3) Process Breakdown Post
Use this when you want to show your thinking or workflow.
Structure:
Hook: “Here’s how I do X…”
Steps: 3–5 simple steps
End: Why this process works
Why it works:
Clients see you have done this enough times to have a ‘process’ for it! It builds trust and shows expertise.
4) Opinion + Insight Post
Use this to share a belief, a strong POV, or a lesson.
Structure:
Opinion: “I believe…”
Context: Why this matters
Insight: Your reasoning or realisation
Why it works:
People remember voices with opinions. When you provide a POV, it shows you have learnt from trial and error and are sharing the lesson.

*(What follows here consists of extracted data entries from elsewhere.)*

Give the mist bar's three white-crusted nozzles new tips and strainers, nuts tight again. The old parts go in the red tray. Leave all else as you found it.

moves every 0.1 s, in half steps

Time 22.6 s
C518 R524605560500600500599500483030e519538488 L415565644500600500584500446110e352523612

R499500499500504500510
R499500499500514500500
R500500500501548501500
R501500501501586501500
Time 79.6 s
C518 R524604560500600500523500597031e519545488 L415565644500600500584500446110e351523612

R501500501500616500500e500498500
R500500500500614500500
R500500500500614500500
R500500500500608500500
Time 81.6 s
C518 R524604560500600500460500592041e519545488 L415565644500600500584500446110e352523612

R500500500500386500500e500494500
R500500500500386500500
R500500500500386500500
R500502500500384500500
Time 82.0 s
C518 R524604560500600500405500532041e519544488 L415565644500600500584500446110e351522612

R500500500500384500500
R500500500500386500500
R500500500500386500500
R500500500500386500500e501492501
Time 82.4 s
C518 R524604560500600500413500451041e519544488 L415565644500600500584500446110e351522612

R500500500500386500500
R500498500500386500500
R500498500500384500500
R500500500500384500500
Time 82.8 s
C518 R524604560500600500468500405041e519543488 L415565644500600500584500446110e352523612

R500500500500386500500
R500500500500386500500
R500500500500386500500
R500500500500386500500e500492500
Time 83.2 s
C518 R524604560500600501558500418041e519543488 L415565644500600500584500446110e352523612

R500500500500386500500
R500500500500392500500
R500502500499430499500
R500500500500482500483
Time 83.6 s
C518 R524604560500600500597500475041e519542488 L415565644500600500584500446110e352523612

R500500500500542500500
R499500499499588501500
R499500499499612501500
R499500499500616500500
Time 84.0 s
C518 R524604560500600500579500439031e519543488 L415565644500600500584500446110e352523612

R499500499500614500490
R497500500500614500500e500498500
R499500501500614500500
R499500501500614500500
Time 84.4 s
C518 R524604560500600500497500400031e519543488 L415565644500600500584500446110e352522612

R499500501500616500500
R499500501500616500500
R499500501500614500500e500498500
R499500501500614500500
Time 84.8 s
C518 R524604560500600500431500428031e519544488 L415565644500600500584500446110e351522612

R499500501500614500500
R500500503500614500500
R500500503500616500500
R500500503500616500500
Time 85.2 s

5) Example / Breakdown Post
Use this when you want to show a skill (writing, editing, analysing, improving).
Structure:
Show the “before”
Improve it
Explain why the improvement works
Why it works:
Nothing builds authority faster than “Here’s how I’d make this better.” This shows a problem-solving approach and presents you as a trustworthy person. to work with :)
Five Types of Hooks You Can Use Anytime
1) The “Call Out the Problem” Hook
“Most founders don’t need more content: they need clarity.”
Why it works: Instantly shows you understand their struggles.
2) The “I Used to Think X, Then Y Happened” Hook
“I used to overthink every post until I realised one thing.”
Why it works: Humans love shifts and reversals.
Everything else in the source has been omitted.